Depuis que l’homme réfléchit, il est affronté au mystère du réel. C’est contre la réalité du monde qu’il se cogne. C’est sa propre réalité qui lui fait problème. C’est face à tous ces phénomènes qu’il est en quête de sens et se heurte à l’éventualité du non-sens. L’interrogation naît de ce que nous sommes. Elle peut être source d’angoisse. Nous sommes tous, ou du moins presque tous, habités par des angoisses liées au seul fait d’exister. Certains parmi nous ne les supportent pas et finissent par s’effacer de ce monde en se suicidant. Les plus nombreux emploient l’essentiel de leur vie à s’en divertir.
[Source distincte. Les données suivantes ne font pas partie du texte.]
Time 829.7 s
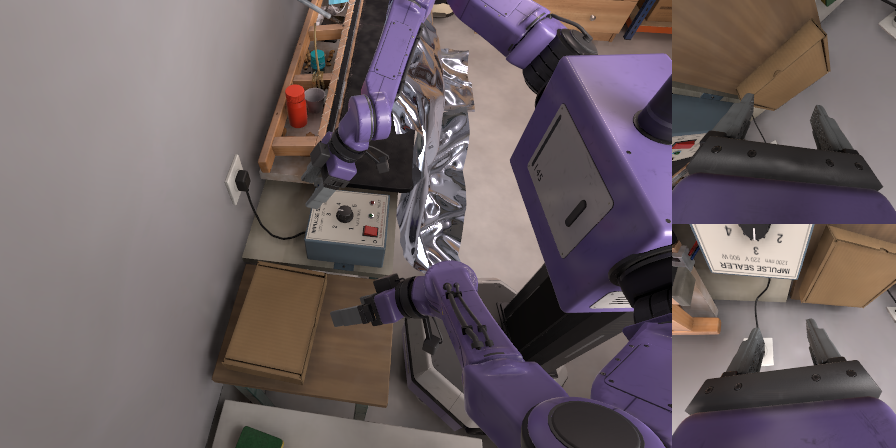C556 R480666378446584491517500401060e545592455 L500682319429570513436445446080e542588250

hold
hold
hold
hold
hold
Ils finissent par être trop occupés par leurs habitudes, leurs obligations familiales, leurs tâches professionnelles, les causes auxquelles ils se dévouent, pour trouver le loisir d’y faire face. Ambulent, ambulent, ne tenebrae comprehendant. Ils marchent, ils déambulent, pour ne pas avoir à affronter les ténèbres.
Seul ceux qui ont le courage de faire face au réel, lucidement, peuvent exorciser cette angoisse et devenir des hommes et des femmes de foi. C’est-à-dire des hommes et des femmes qui font confiance au réel, quelle qu’en soit la nature ultime. Il est en effet dangereux de s’accrocher à des croyances et à des illusions, mais libérateur d’accepter de se confronter au réel. Si tu veux vivre ta vie en plénitude, bannis de toi toute crainte. N’ai jamais peur. Jamais peur du réel, quel qu’il soit.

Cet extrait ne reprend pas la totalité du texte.